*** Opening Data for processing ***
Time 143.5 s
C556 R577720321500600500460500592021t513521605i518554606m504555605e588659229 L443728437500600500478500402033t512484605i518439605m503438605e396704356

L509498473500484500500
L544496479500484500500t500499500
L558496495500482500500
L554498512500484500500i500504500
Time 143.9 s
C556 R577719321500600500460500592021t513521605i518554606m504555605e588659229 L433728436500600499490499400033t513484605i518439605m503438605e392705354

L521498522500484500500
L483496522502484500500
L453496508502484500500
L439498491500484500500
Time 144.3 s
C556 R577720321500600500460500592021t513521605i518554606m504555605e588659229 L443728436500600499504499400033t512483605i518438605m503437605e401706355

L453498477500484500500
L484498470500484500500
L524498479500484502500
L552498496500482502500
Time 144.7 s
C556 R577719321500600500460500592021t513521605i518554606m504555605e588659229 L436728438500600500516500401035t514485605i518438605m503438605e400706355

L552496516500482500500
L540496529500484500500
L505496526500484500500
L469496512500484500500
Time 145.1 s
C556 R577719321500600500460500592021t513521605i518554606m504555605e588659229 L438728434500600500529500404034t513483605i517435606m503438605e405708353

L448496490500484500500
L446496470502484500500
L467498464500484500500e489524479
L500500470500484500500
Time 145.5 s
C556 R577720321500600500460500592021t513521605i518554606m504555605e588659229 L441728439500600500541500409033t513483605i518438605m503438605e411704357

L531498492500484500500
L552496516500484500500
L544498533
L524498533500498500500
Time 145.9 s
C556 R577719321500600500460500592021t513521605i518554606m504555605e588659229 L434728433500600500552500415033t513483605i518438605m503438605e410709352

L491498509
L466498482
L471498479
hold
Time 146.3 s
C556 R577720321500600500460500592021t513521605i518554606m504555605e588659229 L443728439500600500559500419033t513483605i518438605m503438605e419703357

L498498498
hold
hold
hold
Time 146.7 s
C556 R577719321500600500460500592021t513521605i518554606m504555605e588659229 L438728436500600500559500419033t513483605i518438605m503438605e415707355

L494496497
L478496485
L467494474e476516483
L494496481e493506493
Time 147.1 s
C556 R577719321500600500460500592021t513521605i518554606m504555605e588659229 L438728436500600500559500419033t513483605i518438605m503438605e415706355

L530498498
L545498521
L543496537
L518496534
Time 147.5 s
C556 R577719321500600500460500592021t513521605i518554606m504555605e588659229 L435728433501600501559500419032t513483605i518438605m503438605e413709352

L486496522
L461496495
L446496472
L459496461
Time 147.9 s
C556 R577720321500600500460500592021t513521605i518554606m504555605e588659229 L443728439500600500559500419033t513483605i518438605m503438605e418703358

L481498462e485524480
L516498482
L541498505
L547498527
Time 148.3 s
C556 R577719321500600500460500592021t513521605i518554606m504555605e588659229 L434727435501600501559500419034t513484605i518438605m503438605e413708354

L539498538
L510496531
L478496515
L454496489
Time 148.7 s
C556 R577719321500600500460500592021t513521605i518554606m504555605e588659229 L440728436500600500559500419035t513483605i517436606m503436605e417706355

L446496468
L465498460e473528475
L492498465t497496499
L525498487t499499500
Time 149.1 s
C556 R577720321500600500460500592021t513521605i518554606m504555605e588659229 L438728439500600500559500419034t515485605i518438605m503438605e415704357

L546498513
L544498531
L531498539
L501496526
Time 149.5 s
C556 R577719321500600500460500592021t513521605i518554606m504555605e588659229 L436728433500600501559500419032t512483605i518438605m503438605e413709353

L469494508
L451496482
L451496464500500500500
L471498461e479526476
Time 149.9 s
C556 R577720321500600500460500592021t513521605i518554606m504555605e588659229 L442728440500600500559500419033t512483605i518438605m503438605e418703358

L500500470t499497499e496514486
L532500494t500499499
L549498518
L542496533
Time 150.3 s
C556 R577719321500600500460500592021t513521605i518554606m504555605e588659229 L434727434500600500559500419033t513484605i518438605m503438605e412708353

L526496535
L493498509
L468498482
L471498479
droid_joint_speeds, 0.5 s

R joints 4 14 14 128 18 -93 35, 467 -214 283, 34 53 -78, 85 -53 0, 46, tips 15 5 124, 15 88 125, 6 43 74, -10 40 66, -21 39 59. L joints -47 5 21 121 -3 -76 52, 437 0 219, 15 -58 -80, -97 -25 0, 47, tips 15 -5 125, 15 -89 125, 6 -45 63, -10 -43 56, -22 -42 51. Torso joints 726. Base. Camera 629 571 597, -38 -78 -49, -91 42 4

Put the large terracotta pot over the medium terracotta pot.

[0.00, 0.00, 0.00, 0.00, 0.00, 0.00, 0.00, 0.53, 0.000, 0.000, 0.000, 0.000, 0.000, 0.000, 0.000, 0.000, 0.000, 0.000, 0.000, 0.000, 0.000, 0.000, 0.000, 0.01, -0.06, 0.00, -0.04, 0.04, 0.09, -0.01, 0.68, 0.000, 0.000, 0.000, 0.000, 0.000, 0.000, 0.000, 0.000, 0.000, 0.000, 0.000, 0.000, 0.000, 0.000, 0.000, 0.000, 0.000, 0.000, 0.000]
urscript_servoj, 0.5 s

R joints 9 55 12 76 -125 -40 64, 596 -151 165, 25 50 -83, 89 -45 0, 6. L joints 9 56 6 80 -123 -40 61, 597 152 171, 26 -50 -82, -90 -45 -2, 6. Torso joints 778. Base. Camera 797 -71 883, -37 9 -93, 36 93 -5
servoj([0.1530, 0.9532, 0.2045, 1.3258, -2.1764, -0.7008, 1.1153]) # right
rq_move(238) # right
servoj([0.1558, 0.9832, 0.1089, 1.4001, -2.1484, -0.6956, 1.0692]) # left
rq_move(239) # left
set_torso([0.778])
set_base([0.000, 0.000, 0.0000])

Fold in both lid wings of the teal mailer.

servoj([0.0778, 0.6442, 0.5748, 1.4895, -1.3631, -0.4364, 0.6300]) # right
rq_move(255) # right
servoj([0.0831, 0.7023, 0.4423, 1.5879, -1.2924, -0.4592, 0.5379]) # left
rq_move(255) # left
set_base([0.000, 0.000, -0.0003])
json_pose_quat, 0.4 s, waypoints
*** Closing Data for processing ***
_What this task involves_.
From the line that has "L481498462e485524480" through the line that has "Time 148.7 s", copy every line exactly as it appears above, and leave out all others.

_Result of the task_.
L481498462e485524480
L516498482
L541498505
L547498527
Time 148.3 s
C556 R577719321500600500460500592021t513521605i518554606m504555605e588659229 L434727435501600501559500419034t513484605i518438605m503438605e413708354

L539498538
L510496531
L478496515
L454496489
Time 148.7 s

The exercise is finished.